CM Fadnavis Hails Historic Narmada Water Deal for Maharashtra
Synopsis
Key Takeaways
The Chief Minister's Office of Maharashtra announced on Tuesday, 7 July 2026 that a long-pending dispute over the Narmada Project has been resolved after nearly 20 years, clearing the way for Maharashtra to draw 10 TMC (thousand million cubic feet) of additional water from the Narmada basin — a development the office described as historic for farmers across North Maharashtra, particularly in Nandurbar district.
The post, attributed to the Chief Minister's Office and tagging Prime Minister Narendra Modi and Union Home Minister Amit Shah alongside Chief Minister Devendra Fadnavis, declared: 'नर्मदा प्रकल्पाच्या पाण्या प्रश्नावर तब्बल 20 वर्षांनी ऐतिहासिक तोडगा' — 'A historic resolution to the Narmada Project water question after a full 20 years.' The announcement signals that a multi-decade inter-state water-sharing impasse has been broken at the highest levels of the central and state governments.
Context
The Narmada Project, anchored by the Sardar Sarovar Dam, is a multipurpose river valley initiative shared among Gujarat, Maharashtra, Madhya Pradesh, and Rajasthan. The Narmada Water Disputes Tribunal fixed volumetric shares for each riparian state in its 1979 final award, but operationalising those allocations — particularly Maharashtra's entitlement in its northern reaches — has remained contested and administratively incomplete for decades.
The Sardar Sarovar Dam reached its full height in 2017 following central clearances that enabled reservoir filling and the extension of canal networks. Yet Maharashtra's ability to draw its full share in the northern belt bordering Gujarat and Madhya Pradesh continued to face procedural and infrastructure hurdles well beyond that milestone.
Policy Backdrop
Interstate river-water allocations in India have historically moved through two distinct phases: a tribunal award phase and a protracted operationalisation phase that often requires active central facilitation. Maharashtra has long sought to activate its Narmada entitlement to extend irrigation coverage in its water-stressed northern districts. The 10 TMC figure cited in the announcement represents a significant quantum that, if channelled effectively, could feed lift-irrigation schemes and canal networks already planned under the state's irrigation department.
Chief Minister Devendra Fadnavis, a BJP leader with a sustained focus on state infrastructure and irrigation, has previously flagged the Narmada water question as a priority. The tagging of PM Modi — who as former Chief Minister of Gujarat was closely associated with accelerating the Sardar Sarovar project — and Home Minister Amit Shah in the post suggests the resolution involved active coordination at the central level.
Stakeholders and Impact
Nandurbar, a tribal-majority district in northern Maharashtra, stands to be among the primary beneficiaries. The district is drought-prone and heavily dependent on Narmada waters for agriculture. Farmers across the broader North Maharashtra belt — spanning districts bordering both Gujarat and Madhya Pradesh — have waited years for reliable access to the river's irrigation potential.

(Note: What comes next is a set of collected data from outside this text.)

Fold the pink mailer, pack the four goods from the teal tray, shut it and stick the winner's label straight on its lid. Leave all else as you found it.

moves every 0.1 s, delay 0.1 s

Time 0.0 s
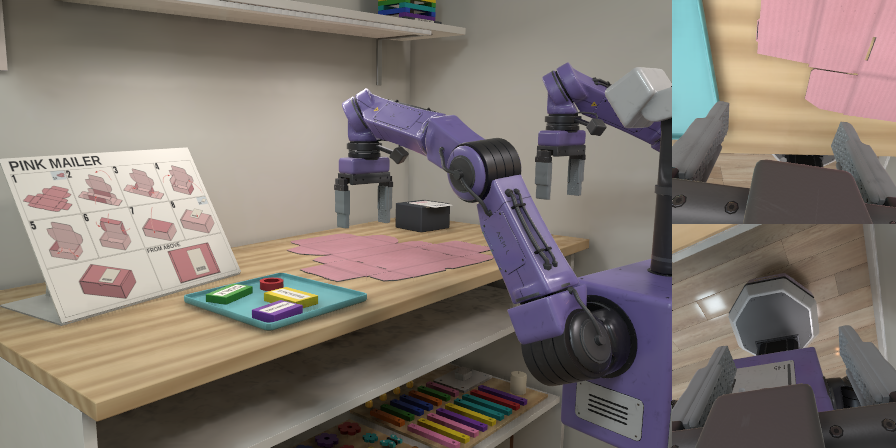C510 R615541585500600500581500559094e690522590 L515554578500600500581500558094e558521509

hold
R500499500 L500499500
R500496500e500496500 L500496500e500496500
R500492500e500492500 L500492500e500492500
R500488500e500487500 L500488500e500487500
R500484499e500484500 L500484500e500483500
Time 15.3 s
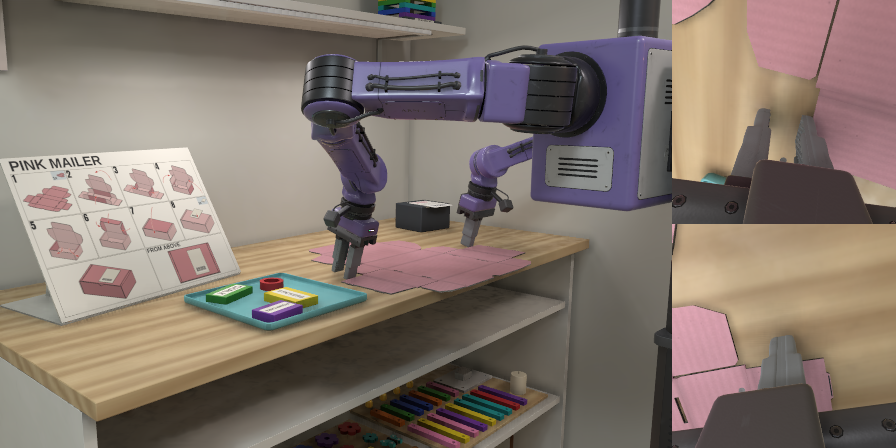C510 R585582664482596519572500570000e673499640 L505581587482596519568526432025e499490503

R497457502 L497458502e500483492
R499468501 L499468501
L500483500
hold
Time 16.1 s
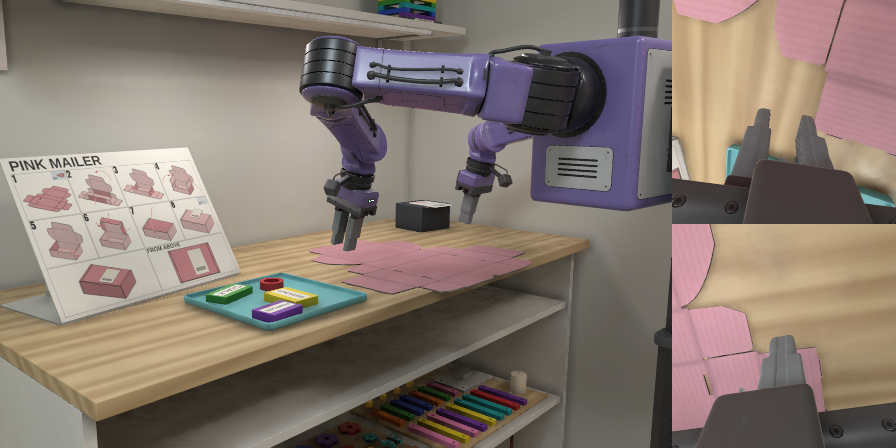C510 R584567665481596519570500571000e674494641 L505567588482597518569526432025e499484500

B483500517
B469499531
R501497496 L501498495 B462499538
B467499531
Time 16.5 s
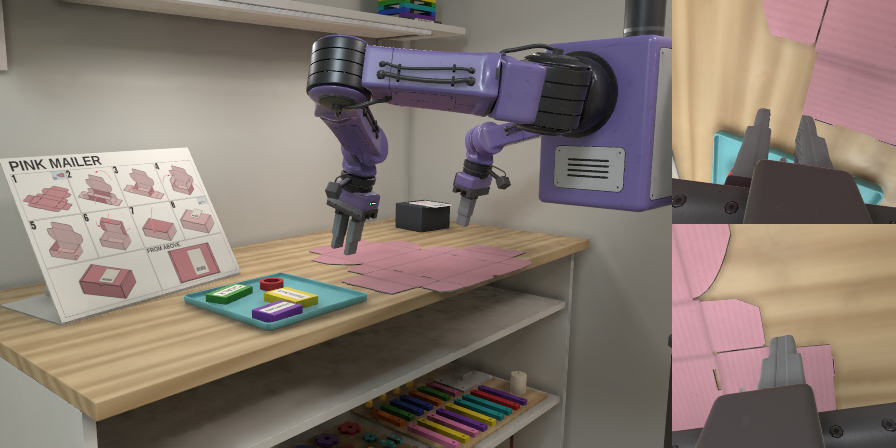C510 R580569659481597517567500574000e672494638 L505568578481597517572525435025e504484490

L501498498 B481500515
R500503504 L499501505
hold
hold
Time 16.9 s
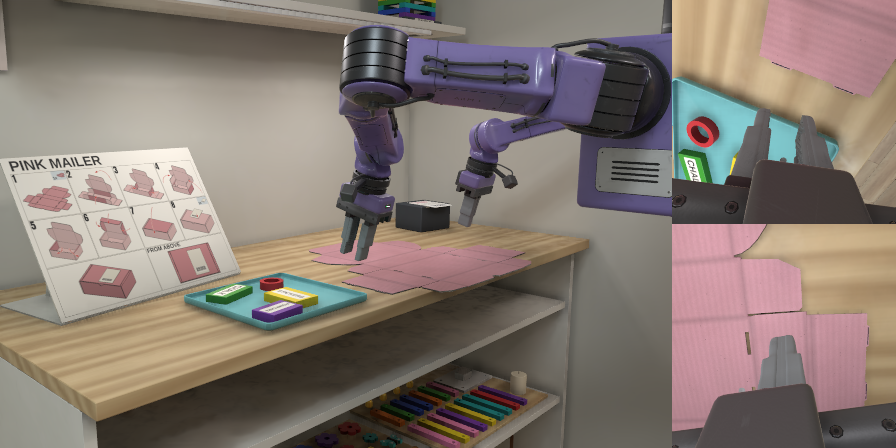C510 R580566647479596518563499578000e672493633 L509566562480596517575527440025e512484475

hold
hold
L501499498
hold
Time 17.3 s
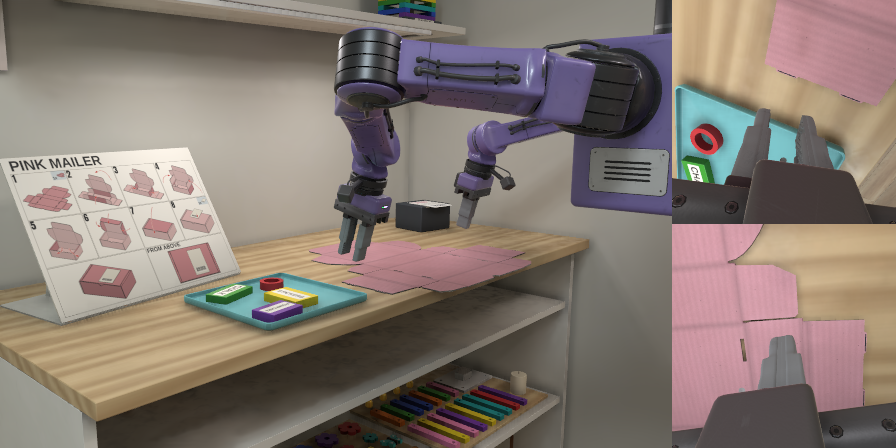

An additional 10 TMC of water, if released and distributed through functional canal infrastructure, could expand the irrigated area available for both kharif and rabi cropping cycles, reducing dependence on erratic rainfall in one of the state's most agriculturally vulnerable regions. The announcement is expected to have direct political resonance in constituencies across Nandurbar and neighbouring districts.
What's Next
The key near-term question is implementation: the Narmada Control Authority, the inter-state body that governs water releases and accounting from the Sardar Sarovar system, will need to formalise release schedules and measurement protocols for Maharashtra's additional 10 TMC draw. Canal infrastructure linking the river system to North Maharashtra's agricultural land will also need to be assessed for readiness ahead of the 2026-27 rabi season.
State irrigation officials and district administrations in Nandurbar and adjoining areas are likely to be tasked with preparing distribution plans. The resolution, if translated into water on the ground before the next sowing season, would mark a tangible shift for farming communities that have long been promised — but rarely delivered — the full benefit of India's most ambitious inter-state river project.